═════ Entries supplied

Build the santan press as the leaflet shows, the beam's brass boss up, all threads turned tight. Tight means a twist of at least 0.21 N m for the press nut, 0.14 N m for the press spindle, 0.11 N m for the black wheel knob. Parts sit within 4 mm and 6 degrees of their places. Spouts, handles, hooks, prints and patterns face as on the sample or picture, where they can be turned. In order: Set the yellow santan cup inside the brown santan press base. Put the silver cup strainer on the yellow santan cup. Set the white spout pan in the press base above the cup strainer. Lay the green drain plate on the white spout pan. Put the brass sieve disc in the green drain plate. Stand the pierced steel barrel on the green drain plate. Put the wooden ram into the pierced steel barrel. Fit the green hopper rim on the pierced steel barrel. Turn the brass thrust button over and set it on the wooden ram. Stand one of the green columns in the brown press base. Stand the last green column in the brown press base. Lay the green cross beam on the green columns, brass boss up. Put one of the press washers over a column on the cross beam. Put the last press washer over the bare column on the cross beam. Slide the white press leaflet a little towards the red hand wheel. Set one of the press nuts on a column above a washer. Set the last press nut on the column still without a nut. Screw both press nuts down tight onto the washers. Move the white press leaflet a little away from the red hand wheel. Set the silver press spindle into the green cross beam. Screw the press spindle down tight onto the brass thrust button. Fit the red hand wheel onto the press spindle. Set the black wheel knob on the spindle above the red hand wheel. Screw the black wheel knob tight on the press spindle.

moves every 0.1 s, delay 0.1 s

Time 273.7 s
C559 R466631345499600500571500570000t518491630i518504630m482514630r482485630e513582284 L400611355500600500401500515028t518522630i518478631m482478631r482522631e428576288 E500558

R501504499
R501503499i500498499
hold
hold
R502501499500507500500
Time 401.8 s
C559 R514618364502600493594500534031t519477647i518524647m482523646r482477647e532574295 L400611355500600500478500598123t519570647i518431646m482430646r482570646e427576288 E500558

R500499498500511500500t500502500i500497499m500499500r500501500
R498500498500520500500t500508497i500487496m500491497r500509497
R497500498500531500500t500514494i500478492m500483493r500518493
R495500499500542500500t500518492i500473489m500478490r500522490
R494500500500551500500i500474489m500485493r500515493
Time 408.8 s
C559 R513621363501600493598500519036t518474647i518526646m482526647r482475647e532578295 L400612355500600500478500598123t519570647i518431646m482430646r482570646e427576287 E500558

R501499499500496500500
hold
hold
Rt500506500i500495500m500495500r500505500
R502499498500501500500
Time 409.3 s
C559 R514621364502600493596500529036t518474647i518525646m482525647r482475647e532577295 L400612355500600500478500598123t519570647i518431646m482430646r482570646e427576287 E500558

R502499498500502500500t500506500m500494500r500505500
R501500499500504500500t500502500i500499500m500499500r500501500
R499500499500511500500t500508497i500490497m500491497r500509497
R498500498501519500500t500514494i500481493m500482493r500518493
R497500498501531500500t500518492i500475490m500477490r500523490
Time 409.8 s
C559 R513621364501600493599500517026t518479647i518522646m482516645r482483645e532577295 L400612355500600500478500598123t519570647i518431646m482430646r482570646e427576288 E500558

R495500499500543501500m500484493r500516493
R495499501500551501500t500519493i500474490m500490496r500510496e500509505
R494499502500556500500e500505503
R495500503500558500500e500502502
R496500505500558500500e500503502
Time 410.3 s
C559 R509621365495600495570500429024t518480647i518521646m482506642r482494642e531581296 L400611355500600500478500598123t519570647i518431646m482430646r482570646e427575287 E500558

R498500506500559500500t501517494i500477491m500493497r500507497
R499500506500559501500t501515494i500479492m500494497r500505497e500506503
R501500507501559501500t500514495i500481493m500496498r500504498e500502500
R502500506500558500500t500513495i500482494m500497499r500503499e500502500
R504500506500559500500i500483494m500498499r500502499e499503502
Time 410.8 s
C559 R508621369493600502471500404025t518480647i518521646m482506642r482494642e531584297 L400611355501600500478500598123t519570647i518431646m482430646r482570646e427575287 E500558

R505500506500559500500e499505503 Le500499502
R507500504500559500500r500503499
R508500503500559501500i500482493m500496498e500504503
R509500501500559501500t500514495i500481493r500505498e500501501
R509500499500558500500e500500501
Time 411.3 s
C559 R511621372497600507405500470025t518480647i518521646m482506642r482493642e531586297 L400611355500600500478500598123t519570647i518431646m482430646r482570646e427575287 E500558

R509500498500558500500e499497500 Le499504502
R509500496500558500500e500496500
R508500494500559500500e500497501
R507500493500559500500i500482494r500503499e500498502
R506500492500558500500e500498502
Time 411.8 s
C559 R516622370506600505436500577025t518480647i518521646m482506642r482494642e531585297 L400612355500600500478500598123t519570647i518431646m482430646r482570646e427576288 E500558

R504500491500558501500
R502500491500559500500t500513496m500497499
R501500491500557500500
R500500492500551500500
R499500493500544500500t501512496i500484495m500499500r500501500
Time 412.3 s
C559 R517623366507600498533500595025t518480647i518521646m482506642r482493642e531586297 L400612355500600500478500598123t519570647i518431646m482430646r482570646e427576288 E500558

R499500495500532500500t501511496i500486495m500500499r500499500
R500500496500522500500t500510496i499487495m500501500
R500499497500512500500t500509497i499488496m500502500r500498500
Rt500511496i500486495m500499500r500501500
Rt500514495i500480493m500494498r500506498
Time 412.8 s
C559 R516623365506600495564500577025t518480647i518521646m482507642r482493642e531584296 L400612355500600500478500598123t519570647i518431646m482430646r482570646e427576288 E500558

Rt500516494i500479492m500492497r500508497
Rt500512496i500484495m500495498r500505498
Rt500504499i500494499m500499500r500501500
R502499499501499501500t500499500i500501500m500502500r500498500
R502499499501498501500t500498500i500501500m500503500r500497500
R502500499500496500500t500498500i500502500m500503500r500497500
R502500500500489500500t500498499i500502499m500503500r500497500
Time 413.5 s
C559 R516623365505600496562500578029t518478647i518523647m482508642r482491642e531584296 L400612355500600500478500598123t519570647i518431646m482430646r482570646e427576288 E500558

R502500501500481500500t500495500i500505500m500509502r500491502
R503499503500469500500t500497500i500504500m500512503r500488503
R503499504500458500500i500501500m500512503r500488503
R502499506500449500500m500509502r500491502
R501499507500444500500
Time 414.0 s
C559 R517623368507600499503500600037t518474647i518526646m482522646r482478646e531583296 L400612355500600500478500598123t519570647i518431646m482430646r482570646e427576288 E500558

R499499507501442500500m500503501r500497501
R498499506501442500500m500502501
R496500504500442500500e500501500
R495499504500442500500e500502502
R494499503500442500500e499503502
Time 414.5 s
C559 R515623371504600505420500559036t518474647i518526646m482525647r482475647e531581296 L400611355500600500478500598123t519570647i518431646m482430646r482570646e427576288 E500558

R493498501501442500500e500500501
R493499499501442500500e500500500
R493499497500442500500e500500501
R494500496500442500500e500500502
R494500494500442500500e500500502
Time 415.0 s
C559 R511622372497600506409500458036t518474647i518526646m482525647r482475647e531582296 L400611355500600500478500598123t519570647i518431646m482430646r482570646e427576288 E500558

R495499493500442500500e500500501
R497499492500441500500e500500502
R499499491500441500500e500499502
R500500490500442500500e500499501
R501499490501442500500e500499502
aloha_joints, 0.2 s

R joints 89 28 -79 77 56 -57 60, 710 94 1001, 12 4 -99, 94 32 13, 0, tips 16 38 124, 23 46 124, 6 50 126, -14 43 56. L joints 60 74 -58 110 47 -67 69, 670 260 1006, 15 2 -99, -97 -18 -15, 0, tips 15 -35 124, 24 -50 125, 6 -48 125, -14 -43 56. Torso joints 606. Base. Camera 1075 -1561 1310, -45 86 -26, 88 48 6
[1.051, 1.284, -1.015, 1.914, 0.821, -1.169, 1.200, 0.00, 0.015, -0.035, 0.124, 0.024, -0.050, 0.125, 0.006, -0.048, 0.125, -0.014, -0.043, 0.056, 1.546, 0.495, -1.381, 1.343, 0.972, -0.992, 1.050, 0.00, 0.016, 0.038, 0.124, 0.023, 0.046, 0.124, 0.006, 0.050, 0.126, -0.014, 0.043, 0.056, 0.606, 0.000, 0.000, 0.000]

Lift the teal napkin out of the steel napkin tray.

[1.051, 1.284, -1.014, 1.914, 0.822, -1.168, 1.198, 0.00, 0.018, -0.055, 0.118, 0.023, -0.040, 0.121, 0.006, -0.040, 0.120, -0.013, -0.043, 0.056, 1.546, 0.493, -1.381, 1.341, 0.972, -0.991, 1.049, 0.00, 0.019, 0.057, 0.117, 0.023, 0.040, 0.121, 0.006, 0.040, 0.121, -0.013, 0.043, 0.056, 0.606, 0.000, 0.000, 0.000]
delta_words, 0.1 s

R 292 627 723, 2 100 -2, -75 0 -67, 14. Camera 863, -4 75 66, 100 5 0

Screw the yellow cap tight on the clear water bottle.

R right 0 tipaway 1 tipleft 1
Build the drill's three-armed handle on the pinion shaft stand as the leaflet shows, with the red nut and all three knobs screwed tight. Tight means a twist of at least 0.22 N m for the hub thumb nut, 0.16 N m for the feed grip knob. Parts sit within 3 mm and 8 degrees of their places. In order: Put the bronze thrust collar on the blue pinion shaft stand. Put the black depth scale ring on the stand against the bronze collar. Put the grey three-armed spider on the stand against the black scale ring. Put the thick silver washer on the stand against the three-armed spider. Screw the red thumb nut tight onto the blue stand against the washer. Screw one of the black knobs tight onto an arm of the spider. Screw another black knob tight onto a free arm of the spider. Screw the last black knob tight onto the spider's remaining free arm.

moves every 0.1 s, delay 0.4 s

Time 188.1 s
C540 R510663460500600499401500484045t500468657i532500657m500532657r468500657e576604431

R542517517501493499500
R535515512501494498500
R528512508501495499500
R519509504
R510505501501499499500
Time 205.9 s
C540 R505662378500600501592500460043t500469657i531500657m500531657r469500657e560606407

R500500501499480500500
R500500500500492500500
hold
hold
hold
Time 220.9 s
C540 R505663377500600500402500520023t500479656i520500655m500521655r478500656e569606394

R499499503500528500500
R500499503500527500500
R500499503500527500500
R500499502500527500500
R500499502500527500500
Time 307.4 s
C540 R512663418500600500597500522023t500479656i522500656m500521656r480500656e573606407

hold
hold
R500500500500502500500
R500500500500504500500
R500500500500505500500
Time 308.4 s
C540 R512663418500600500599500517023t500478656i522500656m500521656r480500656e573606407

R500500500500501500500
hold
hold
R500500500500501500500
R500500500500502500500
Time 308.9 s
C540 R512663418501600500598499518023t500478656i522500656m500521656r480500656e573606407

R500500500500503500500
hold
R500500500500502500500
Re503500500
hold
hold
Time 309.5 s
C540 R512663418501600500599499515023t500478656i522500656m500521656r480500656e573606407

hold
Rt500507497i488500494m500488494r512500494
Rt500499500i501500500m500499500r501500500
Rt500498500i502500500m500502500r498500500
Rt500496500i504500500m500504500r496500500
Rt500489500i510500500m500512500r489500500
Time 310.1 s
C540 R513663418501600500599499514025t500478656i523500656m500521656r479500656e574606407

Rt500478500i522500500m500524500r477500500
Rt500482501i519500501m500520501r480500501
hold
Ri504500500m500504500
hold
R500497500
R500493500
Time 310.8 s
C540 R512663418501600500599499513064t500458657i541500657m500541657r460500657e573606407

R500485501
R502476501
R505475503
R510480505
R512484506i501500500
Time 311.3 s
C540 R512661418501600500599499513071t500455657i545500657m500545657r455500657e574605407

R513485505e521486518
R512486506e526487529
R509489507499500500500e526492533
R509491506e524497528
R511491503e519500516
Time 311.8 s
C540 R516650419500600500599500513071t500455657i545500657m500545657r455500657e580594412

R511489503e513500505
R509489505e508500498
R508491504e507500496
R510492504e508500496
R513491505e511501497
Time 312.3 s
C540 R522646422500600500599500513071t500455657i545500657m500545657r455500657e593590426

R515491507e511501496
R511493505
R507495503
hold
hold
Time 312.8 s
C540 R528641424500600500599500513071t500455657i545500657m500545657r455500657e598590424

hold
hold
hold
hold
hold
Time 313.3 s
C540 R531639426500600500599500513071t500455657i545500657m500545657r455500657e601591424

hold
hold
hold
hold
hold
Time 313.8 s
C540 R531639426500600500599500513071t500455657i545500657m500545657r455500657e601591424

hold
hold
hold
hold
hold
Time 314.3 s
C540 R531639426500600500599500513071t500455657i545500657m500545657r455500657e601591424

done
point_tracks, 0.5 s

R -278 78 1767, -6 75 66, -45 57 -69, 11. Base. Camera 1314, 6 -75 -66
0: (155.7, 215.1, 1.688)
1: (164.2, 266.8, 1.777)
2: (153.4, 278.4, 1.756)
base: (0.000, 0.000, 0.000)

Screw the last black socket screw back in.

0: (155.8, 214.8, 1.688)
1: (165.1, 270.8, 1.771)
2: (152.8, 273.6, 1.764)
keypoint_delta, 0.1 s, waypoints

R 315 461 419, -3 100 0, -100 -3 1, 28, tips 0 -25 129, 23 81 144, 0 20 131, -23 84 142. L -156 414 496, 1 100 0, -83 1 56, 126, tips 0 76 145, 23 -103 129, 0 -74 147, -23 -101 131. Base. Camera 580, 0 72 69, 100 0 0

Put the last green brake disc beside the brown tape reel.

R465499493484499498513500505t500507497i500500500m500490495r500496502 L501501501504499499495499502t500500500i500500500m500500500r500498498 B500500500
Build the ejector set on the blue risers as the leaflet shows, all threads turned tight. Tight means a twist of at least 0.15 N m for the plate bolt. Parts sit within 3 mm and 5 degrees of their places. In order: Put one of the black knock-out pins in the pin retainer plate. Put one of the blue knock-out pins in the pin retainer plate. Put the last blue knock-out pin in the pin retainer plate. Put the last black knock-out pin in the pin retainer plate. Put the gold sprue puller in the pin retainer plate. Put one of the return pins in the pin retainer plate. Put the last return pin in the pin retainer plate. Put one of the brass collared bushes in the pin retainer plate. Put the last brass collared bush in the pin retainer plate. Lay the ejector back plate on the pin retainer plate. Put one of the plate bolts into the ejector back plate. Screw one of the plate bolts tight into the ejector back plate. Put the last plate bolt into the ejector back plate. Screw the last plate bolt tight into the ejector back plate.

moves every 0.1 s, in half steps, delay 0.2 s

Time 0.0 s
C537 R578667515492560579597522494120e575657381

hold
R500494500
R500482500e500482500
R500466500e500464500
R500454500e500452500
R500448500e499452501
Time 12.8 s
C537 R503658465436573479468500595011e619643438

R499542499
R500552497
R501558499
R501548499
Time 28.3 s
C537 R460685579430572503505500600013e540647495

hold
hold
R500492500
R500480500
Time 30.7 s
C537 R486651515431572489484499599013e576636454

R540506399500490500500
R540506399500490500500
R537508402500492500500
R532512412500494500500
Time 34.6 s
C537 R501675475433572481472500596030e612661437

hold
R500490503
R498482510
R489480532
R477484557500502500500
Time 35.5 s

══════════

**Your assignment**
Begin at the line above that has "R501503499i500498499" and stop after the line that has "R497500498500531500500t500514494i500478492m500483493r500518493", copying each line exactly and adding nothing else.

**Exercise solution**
R501503499i500498499
hold
hold
R502501499500507500500
Time 401.8 s
C559 R514618364502600493594500534031t519477647i518524647m482523646r482477647e532574295 L400611355500600500478500598123t519570647i518431646m482430646r482570646e427576288 E500558

R500499498500511500500t500502500i500497499m500499500r500501500
R498500498500520500500t500508497i500487496m500491497r500509497
R497500498500531500500t500514494i500478492m500483493r500518493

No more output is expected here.